В это же самое время Броньолус встретился с одним образованным иностранцем, каковой стал ему доказывать, что при оценке того или иного религиозного положения, равно как поэтических и моральных указаний, следует, прежде всего, руководствоваться собственным разумом и ни в коем случае не полагаться на чужой авторитет и вековой опыт, ибо зачастую высокие авторитеты и старинные традиции оказываются рассадниками всяческих предрассудков и суеверий и ведут не к истине и правде, а к вреднейшим заблуждениям и опаснейшим ошибкам. Единственным мерилом истины, убеждал Броньолуса случайно очутившийся в Аркхерне иностранец, является наш собственный разум, а потому не следует воспринимать ничего, что ему противоречит и с чем он не может смириться. Этим иностранцем был один из последователей Марцина Фруде, сиречь Люциуса, о котором подробно поведал вам старик-нюклиет…

– Я думал, эта вера забыта.

– У нас, хире Бофранк. У нас, но не везде. Говорят, что Ледяной Палец не мертв и вера жива… Может, в этом ключ к некоторым тайнам и загадкам – подумайте об этом в час досуга. Но я отвлекся от рассказа: как бы то ни было, я не знаю даже имени того человека. Так вот, Броньолус, показав, что ни прадед, ни дед, ни отец его не привлекались к суду никаким трибуналом миссерихордии и никем не были заподозрены ни в какой ереси, засвидетельствовал чистоту своей крови и получил должность комиссара трибунала миссерихордии в Даглусе. И что интересно – хроники этого трибунала свидетельствуют о значительном падении числа жертв в годы службы Броньолуса. Еще более странно, что тогдашний верховный миссерихорд грейсфрате Паулус в поисках нового ответственного и принципиального человека обратился к Броньолусу и назначил его главным миссерихорд-секретарем.

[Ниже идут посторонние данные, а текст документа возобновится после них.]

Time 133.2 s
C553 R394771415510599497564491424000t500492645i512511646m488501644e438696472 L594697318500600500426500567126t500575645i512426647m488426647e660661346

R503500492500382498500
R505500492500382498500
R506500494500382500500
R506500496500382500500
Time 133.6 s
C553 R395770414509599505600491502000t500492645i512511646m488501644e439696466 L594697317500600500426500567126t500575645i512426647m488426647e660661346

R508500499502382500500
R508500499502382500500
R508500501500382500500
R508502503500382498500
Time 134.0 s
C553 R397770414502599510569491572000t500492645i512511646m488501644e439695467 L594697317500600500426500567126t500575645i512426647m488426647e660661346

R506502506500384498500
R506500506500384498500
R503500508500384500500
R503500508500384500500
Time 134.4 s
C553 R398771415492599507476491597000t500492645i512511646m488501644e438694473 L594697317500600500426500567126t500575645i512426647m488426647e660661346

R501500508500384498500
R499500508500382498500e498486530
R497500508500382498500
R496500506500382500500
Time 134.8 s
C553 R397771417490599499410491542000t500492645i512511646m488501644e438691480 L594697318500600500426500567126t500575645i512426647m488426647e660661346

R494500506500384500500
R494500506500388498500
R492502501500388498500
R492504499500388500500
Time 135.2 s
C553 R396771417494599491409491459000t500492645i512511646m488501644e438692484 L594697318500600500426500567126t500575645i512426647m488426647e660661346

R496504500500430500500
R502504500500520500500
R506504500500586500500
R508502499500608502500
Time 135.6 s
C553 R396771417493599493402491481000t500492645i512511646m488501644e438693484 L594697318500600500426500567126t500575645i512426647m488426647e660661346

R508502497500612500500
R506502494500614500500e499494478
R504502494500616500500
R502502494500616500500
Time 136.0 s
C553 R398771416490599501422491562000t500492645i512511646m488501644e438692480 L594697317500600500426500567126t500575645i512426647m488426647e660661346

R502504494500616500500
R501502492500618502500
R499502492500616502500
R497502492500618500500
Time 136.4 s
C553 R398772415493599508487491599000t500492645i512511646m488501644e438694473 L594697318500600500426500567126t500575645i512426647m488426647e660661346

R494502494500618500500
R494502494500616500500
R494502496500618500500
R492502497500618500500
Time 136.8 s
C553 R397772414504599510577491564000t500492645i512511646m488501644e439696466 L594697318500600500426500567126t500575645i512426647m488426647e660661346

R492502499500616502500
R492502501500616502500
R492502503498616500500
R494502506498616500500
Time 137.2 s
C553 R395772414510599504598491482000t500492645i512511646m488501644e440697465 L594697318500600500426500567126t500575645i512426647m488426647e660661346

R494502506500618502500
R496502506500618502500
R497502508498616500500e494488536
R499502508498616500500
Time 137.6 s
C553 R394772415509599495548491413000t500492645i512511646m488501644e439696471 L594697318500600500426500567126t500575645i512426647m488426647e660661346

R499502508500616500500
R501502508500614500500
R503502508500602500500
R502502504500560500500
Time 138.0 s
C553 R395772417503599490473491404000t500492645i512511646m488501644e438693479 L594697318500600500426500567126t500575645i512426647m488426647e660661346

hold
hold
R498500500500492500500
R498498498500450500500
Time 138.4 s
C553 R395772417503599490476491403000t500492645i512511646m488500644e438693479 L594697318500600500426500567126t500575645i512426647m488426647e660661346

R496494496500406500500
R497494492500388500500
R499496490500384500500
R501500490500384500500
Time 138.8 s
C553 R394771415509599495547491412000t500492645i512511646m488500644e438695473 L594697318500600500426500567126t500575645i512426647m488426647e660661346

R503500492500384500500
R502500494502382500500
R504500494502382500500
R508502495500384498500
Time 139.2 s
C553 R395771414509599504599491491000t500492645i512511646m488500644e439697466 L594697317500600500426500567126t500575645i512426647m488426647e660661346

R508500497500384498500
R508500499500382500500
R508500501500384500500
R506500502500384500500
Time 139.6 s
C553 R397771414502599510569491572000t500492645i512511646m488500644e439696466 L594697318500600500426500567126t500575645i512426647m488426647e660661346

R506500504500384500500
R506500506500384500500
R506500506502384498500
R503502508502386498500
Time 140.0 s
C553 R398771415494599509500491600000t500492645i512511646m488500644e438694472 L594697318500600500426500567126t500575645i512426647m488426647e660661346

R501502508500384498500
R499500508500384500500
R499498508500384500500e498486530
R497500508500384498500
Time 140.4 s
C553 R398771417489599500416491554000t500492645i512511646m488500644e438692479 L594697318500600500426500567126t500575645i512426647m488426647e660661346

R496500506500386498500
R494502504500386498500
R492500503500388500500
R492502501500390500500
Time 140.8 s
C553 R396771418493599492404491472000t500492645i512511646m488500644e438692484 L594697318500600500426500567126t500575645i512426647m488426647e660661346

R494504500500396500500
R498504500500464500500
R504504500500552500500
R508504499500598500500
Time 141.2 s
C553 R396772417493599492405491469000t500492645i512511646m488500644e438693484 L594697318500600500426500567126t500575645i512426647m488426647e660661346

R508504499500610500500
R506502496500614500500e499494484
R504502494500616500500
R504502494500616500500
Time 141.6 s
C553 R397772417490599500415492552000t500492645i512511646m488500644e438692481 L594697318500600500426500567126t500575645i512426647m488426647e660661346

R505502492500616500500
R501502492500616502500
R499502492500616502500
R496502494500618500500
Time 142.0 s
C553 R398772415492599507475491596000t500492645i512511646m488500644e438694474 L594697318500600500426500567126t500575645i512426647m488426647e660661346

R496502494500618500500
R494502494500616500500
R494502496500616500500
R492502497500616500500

Паулус скоро умер от водянки, а Броньолус был возвращен в Аркхерну на пост каноника. В ту пору он посвящал много времени научным работам, преимущественно в области церковной истории, и здесь я второй раз встретился с ним. Он, разумеется, не помнил одного из многих соучеников по Калькве. Точно так, как и к вам, я явился к нему в ночи и попросил приюта. Броньолус не отказал мне, и мы много беседовали. Он произвел на меня впечатление человека, глубоко запутавшегося в верах и истинах и не знающего, чему посвятить жизнь. Говорят, он даже требовал реорганизации миссерихордии – нынче подобное и представить невозможно! – и приступил к выработке плана такой реорганизации путем введения в ее судопроизводство принципов, применявшихся в гражданских и уголовных процессах.

Написанный рукою Броньолуса план реорганизации миссерихордии был передан коронному министру Демдайку. Но общая неустойчивость правительственной политики тормозила всякие начинания, и план Броньолуса задержался в своем странствовании из одного министерства в другое.

И вот тут, когда умершего короля сменил его старший сын и в очередной раз случился поворот во всей истории, Броньолус дрогнул. Совершенно неожиданно он признал свой план реорганизации вредным и публично сжег его рукопись во время лекции в столице. Это был совсем уже другой Броньолус, и я – я присутствовал на лекции – в третий, и последний раз тогда видел его. Что дальше, вы, полагаю, знаете.